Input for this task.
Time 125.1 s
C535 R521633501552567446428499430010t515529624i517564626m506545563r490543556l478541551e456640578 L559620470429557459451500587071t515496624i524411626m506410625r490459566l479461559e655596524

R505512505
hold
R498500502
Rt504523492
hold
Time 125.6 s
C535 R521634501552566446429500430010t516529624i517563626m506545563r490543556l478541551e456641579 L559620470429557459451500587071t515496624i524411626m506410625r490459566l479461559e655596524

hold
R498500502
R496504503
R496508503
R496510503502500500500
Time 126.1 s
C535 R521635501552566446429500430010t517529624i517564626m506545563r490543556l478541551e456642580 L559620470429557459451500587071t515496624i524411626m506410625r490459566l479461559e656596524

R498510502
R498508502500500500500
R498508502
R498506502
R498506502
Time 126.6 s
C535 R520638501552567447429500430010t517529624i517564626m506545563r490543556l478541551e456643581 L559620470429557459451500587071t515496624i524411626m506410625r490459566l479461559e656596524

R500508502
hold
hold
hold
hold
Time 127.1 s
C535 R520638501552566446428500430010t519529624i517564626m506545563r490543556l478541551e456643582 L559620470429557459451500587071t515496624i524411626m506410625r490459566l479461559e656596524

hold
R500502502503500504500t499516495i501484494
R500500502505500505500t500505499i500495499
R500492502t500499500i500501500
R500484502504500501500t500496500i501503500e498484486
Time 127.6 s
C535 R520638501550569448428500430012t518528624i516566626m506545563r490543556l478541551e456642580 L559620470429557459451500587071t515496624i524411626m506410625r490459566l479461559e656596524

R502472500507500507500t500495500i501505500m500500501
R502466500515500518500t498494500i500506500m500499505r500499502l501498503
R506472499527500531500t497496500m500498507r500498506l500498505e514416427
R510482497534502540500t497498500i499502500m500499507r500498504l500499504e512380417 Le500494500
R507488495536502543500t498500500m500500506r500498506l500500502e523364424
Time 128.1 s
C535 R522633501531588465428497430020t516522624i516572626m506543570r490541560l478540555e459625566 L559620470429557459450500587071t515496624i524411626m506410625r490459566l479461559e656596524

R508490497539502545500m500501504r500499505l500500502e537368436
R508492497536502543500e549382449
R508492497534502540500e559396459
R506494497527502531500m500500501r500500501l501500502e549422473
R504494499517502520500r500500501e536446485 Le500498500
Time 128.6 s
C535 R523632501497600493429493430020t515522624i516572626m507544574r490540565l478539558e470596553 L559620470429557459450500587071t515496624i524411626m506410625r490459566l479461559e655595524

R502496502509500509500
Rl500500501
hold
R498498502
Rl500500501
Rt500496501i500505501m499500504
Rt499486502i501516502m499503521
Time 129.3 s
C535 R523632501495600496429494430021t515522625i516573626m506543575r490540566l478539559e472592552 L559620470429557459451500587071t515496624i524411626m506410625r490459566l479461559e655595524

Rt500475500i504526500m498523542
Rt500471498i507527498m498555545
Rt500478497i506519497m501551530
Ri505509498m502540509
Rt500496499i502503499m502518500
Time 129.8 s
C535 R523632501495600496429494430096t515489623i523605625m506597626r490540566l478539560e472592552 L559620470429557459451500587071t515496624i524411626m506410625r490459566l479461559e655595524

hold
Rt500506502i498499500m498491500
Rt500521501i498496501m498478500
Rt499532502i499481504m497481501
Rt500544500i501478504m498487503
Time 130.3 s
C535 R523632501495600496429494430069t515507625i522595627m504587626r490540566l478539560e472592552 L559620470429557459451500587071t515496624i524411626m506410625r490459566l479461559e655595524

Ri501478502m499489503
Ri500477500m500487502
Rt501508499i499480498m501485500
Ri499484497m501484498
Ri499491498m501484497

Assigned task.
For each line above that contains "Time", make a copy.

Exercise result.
Time 125.1 s
Time 125.6 s
Time 126.1 s
Time 126.6 s
Time 127.1 s
Time 127.6 s
Time 128.1 s
Time 128.6 s
Time 129.3 s
Time 129.8 s
Time 130.3 s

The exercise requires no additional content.